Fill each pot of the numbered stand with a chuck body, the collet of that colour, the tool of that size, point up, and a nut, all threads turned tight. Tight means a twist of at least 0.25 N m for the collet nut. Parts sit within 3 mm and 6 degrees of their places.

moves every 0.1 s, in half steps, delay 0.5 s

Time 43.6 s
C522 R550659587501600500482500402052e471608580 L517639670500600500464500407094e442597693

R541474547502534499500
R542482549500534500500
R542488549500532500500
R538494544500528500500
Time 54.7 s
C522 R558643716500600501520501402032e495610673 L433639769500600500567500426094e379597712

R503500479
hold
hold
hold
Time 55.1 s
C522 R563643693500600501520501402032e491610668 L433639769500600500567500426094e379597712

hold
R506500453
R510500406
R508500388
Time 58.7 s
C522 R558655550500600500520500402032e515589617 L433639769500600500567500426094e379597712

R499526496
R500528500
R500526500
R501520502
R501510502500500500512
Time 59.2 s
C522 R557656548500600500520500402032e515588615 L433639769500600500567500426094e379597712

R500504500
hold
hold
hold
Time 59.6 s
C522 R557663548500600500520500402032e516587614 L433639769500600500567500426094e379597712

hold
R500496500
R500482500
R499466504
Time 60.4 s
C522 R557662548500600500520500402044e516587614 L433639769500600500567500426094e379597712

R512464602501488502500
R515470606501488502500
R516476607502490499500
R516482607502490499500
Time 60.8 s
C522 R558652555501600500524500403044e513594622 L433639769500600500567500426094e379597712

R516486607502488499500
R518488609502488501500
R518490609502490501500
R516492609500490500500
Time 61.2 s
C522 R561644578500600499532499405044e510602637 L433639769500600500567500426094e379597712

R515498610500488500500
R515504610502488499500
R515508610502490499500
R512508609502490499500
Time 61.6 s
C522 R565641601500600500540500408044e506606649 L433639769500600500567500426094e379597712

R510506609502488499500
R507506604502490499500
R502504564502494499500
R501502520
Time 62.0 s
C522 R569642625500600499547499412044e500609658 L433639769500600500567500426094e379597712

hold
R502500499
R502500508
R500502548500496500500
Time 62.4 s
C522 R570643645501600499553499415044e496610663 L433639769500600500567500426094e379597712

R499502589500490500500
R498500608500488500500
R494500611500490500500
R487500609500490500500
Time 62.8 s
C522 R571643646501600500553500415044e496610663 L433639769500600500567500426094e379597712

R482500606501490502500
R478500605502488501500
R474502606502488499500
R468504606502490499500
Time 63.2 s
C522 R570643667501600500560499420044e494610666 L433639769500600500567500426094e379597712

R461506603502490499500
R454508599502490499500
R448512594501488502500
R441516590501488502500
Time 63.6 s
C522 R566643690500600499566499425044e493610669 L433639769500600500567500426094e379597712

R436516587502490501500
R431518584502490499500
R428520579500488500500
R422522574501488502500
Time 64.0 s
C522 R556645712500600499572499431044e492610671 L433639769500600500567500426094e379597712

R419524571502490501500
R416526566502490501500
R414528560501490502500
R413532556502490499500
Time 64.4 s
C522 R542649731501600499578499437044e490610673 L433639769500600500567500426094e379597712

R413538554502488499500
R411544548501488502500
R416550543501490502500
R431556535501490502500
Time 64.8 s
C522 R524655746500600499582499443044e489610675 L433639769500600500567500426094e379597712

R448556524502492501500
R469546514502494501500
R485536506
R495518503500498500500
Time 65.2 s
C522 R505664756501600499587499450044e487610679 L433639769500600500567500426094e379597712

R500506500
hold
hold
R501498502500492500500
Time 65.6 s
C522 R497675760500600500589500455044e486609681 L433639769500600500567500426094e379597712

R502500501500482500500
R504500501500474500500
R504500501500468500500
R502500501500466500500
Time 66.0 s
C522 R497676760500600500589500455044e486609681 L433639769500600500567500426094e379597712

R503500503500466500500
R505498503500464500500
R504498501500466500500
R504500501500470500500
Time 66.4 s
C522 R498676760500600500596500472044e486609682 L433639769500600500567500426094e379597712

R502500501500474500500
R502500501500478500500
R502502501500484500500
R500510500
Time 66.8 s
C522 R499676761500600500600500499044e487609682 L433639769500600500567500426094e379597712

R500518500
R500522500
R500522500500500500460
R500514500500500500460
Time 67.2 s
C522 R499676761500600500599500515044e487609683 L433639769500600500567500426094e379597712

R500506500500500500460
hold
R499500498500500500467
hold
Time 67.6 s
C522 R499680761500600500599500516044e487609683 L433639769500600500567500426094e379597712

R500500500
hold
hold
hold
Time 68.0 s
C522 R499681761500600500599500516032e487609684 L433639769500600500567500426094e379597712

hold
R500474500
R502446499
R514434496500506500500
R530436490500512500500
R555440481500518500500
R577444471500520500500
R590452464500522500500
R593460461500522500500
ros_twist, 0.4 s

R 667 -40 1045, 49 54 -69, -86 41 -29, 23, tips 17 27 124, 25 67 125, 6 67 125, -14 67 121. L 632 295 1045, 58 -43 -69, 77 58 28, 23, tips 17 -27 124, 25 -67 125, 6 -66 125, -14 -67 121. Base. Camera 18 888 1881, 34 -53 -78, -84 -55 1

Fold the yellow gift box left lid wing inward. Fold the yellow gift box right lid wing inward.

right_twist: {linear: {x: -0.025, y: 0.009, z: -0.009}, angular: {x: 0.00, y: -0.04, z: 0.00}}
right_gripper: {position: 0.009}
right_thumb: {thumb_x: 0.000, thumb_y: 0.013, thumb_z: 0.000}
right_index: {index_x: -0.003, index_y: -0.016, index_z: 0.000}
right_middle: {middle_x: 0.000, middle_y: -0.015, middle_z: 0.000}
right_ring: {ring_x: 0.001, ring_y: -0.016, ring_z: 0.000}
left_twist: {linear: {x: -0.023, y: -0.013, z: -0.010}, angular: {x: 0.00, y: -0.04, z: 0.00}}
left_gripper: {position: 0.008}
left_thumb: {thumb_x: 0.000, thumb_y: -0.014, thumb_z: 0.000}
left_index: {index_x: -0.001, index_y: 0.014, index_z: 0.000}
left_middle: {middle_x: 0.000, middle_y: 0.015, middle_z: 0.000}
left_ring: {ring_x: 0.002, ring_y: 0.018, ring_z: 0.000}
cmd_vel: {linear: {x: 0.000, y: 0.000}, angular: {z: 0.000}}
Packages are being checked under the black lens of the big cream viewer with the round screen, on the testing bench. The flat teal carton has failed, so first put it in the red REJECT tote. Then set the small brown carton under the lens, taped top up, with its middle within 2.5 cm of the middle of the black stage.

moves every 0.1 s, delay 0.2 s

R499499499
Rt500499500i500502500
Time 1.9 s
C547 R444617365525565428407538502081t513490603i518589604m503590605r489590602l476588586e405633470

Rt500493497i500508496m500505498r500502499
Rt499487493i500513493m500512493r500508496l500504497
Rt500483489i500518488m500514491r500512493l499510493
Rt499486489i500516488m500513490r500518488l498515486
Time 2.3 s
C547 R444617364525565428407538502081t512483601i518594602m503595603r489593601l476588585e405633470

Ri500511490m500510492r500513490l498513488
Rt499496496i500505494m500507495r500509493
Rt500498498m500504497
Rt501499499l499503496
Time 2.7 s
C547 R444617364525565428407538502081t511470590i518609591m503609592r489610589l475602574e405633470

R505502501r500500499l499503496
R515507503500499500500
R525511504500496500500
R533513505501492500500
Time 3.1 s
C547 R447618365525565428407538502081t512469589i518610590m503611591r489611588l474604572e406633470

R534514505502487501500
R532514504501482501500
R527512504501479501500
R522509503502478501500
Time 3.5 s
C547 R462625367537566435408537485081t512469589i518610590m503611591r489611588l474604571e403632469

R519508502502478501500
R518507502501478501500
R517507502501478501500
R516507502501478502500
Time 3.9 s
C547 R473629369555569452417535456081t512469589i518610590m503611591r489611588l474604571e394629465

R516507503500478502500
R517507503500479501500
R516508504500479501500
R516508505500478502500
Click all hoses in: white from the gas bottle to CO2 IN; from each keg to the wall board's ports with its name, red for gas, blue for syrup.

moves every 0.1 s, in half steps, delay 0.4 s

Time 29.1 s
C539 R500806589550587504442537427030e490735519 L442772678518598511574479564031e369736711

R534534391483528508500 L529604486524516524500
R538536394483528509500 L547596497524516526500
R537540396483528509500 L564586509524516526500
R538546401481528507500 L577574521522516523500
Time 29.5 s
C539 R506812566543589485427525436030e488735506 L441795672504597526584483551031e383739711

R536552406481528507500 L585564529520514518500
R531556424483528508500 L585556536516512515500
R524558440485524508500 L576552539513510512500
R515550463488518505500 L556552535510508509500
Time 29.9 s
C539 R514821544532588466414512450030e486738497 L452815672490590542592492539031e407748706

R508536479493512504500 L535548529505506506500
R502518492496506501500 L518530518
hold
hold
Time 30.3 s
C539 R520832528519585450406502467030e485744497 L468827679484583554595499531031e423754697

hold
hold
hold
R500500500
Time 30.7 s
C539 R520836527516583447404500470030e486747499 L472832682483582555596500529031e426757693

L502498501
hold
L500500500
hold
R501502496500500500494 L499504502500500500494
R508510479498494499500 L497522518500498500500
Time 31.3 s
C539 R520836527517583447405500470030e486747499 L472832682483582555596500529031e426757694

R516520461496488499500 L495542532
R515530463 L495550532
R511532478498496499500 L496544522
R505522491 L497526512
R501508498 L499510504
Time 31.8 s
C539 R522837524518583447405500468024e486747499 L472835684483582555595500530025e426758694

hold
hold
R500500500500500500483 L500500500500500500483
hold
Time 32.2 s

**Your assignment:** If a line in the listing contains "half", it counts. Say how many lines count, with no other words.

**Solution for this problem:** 2